Reference to regional alienation was a common theme through six days of hearings as opponents argued the Liberals, with little western representation, were imposing an unpopular policy on western farmers.

Some saw a broader alliance of oppressors.

“This has nothing to do with what farmers want and everything to do with what the federal Liberals and the pools want,” complained Greg Rockafellow, president of the Western Barley Growers Association.

Others noted the Liberal majority is centred in Ontario and even as these MPs were insisting on a monopoly for western farmers, their own Ontario wheat-growing constituents were deciding to allow an opt-out from the Ontario Wheat Board export monopoly.

When criticism turned to the clause that would allow farmers to vote new grains under the CWB monopoly, many noted the provision had been championed in the House of Commons by Prince Edward Island Liberal Wayne Easter.

“The perception is it’s someone from the Maritimes imposing something on Western Canada we did not ask for,” Stelmach told senators in Edmonton.

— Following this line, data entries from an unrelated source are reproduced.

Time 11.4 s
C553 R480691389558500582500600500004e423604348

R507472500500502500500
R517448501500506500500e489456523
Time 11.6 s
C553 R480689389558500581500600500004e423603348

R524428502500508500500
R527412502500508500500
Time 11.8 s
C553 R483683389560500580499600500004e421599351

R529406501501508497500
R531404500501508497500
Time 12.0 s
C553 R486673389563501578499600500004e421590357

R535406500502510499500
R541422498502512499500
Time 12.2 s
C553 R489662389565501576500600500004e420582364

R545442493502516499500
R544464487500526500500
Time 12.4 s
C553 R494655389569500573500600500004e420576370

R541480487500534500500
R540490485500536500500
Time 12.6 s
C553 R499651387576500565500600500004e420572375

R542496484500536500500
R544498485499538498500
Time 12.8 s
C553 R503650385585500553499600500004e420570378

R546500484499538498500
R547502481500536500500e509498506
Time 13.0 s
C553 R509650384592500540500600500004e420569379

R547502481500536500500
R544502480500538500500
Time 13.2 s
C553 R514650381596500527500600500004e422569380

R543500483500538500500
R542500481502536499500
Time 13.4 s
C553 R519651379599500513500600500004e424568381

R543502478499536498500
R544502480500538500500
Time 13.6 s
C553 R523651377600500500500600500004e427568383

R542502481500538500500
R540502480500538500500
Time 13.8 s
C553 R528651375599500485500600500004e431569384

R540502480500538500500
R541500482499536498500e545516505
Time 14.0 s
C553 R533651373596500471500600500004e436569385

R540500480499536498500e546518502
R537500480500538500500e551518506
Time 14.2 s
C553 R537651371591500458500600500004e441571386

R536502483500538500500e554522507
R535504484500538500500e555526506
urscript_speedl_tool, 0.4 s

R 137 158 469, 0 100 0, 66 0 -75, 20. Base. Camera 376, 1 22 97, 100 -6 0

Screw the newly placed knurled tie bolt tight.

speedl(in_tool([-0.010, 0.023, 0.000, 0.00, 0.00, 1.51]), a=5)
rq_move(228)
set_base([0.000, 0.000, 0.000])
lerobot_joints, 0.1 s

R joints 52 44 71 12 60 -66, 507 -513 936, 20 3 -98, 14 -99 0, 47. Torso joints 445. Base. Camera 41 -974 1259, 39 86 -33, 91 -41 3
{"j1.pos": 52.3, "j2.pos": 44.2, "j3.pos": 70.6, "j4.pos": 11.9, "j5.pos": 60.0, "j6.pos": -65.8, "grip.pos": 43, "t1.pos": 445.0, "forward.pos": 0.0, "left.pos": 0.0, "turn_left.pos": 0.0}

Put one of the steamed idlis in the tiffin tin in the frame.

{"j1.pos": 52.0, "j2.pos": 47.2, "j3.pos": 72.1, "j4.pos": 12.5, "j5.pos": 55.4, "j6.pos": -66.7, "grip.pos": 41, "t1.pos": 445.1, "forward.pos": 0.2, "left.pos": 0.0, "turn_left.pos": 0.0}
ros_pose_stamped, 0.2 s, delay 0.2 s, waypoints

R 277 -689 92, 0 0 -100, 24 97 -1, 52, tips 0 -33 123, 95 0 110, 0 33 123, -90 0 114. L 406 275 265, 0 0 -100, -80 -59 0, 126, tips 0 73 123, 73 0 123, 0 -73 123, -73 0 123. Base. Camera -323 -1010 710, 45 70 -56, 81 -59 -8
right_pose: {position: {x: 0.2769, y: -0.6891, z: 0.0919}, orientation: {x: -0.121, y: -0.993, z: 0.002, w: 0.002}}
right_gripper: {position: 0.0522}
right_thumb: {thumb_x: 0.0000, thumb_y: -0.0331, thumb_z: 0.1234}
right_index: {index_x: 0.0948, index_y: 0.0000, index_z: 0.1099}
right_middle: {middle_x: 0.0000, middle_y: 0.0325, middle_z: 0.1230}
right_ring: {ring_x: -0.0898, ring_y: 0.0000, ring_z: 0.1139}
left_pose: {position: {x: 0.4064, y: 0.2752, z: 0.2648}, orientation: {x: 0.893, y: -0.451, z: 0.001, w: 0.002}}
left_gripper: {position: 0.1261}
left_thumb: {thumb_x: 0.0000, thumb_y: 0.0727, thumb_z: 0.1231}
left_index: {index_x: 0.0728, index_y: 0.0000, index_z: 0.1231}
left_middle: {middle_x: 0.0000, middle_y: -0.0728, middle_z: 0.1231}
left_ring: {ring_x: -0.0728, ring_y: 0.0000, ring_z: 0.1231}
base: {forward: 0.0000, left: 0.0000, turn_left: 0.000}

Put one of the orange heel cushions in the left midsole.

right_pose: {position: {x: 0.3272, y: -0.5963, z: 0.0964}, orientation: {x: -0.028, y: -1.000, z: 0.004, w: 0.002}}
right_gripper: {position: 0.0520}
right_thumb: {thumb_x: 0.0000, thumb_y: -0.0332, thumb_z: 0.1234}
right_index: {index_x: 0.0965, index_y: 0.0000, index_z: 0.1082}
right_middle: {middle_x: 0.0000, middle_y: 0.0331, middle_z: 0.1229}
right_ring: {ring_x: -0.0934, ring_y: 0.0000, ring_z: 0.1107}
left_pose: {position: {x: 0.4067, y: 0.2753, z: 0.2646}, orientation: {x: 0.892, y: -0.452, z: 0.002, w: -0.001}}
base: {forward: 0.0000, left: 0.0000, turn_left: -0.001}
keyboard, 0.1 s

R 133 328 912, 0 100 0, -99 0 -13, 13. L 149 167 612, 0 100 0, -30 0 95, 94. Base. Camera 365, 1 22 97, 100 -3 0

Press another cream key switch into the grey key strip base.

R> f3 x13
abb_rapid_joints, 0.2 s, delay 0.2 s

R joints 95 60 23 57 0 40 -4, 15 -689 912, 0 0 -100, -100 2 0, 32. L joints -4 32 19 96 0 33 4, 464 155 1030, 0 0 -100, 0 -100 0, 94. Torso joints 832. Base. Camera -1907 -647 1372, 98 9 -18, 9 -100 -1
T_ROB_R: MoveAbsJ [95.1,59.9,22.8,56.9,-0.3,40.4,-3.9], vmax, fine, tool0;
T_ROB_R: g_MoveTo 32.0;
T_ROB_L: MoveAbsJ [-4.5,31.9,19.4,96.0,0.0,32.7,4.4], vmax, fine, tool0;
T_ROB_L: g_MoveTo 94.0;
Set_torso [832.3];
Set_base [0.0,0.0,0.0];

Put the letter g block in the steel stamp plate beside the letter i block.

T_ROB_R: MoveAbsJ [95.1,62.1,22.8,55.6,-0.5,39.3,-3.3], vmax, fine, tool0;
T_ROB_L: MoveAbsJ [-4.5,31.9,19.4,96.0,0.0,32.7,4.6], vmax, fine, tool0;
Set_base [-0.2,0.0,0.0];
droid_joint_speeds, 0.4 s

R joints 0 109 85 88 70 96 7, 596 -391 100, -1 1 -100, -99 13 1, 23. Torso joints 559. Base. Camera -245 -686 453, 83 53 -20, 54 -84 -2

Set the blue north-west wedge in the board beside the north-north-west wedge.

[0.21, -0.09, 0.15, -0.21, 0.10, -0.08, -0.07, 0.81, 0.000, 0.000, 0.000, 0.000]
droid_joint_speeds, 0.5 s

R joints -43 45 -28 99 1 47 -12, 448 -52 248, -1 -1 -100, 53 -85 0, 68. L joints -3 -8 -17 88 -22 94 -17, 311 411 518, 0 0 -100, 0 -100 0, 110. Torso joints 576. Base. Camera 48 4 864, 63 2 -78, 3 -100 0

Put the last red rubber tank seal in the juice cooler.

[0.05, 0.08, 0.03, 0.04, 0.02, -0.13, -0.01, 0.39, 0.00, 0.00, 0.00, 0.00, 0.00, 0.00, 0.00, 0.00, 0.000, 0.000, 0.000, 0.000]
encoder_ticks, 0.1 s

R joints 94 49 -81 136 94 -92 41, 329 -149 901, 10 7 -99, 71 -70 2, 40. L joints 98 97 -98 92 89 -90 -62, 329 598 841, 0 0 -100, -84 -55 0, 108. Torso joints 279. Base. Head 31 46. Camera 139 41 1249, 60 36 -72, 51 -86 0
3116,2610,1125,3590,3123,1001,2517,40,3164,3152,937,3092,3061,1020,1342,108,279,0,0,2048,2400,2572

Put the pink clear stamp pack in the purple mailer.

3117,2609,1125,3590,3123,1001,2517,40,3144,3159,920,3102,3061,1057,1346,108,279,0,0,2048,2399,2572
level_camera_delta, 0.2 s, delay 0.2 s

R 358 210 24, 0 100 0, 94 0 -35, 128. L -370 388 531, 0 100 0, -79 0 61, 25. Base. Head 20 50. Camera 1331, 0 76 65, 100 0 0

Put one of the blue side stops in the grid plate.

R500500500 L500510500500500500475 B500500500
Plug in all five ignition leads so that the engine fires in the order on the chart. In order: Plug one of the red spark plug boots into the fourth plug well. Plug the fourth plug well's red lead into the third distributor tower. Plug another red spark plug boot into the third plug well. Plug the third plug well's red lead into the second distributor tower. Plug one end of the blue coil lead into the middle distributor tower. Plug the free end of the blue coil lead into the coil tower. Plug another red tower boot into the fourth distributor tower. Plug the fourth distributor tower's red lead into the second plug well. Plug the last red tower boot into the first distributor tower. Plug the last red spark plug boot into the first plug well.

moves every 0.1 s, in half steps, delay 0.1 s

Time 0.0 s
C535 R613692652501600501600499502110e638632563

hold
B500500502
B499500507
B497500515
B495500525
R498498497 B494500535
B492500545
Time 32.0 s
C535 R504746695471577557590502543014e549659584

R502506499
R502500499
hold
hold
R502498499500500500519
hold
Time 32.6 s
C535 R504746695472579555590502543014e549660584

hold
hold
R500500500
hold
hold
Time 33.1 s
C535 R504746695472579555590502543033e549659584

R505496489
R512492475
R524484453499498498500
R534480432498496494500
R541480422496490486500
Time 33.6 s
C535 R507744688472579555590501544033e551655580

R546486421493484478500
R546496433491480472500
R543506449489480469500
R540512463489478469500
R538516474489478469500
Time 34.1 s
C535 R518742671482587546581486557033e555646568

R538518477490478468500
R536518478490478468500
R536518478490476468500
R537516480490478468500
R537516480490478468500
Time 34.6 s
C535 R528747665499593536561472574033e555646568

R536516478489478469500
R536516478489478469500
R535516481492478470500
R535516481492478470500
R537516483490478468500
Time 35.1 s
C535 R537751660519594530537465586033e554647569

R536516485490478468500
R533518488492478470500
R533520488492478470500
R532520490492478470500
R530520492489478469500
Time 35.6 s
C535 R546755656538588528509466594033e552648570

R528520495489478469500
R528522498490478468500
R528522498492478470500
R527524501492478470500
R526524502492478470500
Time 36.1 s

The next day in Winnipeg, Manitoba ag minister Harry Enns picked up the theme.

“A member from Prince Edward Island should not make any decisions about what happens to prairie grain producers,” he said.

Enns quickly came under attack from senator Eugene Whelan for his comment.

Whelan said he was “shocked” that a veteran politician like Enns would belittle an MP because of where he lives. MPs are elected to deal with general public policy and not just local issues, he lectured.

About face

Enns quickly retreated.

“You properly correct me,” said the Manitoba minister. “I meant no disrespect to any member of Parliament. But it is understandable that a member from that part of Canada would not be sensitive (to the ramifications of inclusion for Manitoba).”

Later, National Farmers Union Manitoba director Fred Tait said the inclusion idea came from Western Canada and NFU members who testified during Commons committee hearings last year.

“This was not Wayne Easter’s idea,” he said. “It came from Manitoba here.”